Quali sono secondo te gli ‘ingredienti’ necessari per superare i propri limiti?
Ci sono persone che conosci che tu consideri ‘diverse’? Perché? Che sentimenti provi
nei loro confronti? Come li tratti?
Ti capita di sentirti ‘diverso’? Rispetto a chi? Quando? Perché? Come ti comporti quando ti senti ‘diverso’?
Approfondimenti: handicap e diversità, i pregiudizi nelle relazioni, le scuole ‘speciali’ e
l’esclusione, il coraggio come ‘terapia’ del limite, l’handicap nel cinema e nella vita
reale.
PERCORSI DIDATTICI
• Il coraggio può essere una favola ad occhi chiusi recita la locandina del film, Sogno,
suono, sono, sostiene Mirco Mencacci: a partire da queste affermazioni far sperimentare agli alunni l’esperienza di ri-trovare dentro sé immagini, storie e situazioni, chiudendo gli occhi e lasciandosi avvolgere solo dal mondo sonoro.

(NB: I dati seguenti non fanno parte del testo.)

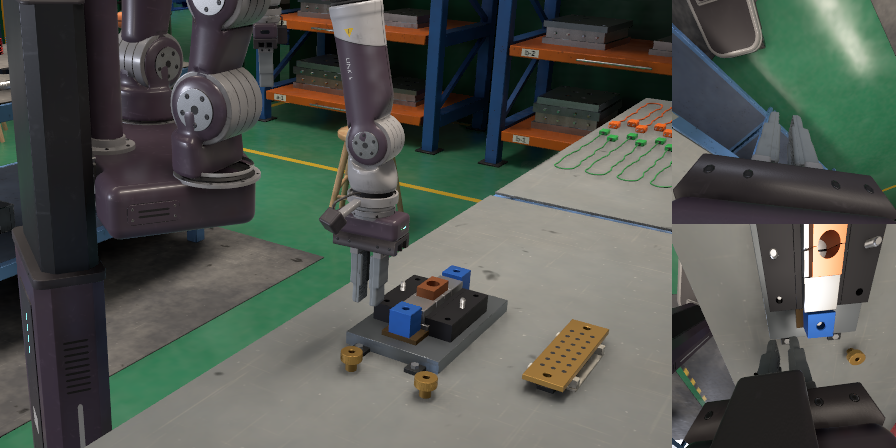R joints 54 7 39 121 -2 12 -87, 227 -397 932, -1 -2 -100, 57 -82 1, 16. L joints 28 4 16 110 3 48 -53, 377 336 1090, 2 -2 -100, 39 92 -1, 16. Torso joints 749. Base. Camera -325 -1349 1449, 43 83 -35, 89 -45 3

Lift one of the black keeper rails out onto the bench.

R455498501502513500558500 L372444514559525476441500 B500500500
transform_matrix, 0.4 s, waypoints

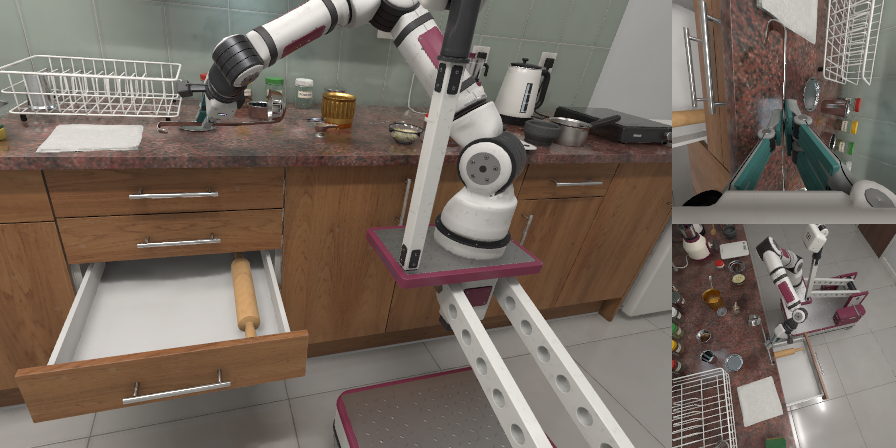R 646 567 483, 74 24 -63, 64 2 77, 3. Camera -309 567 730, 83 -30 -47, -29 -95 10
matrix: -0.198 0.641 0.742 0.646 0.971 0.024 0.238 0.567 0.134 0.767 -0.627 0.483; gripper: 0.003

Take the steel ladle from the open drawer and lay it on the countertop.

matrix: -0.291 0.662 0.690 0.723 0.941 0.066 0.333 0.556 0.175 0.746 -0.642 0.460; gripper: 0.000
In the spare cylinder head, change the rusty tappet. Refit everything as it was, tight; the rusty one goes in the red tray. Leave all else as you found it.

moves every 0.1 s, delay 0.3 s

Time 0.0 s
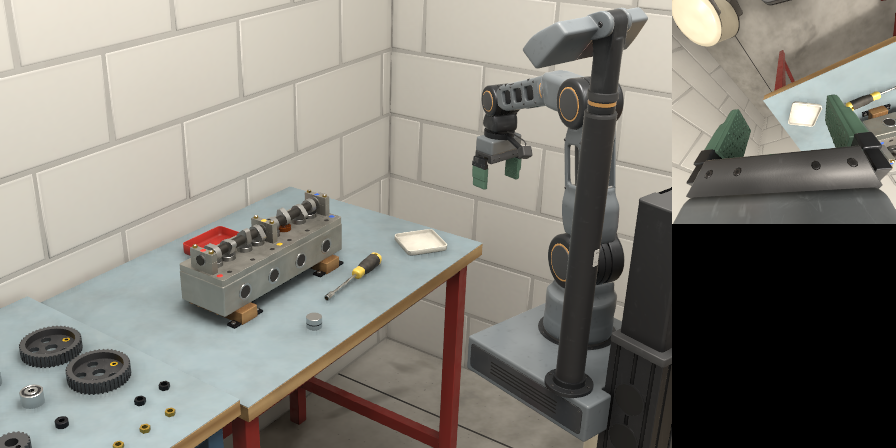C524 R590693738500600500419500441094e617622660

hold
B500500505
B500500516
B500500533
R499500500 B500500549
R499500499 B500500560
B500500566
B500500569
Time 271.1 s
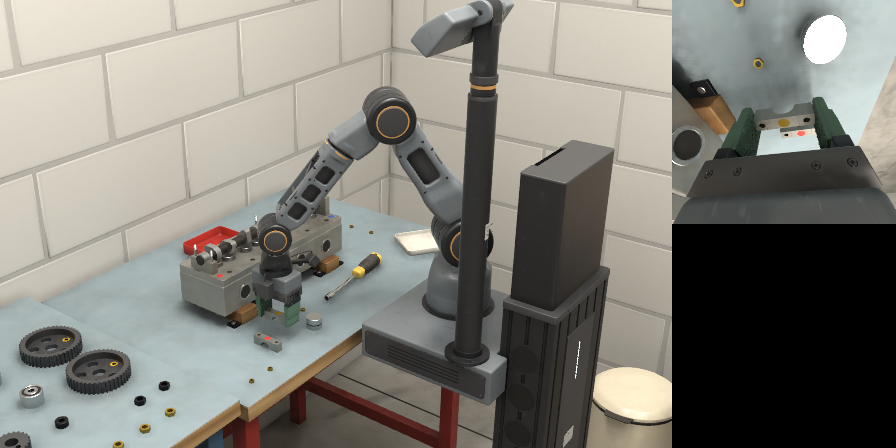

• In Rosso come il cielo i dialoghi, i suoni e, in particolare, i rumori sono molto importanti
e significativi. A partire dalle suggestioni proposte dalle ‘favole sonore’ è possibile proporre agli alunni di munirsi di un semplice registratore e di un microfono e provare a
riprodurre i suoni della natura e anche a crearne nuovi con oggetti d’uso comune. I suoni ottenuti potranno servire come punto di partenza per inventare una nuova storia.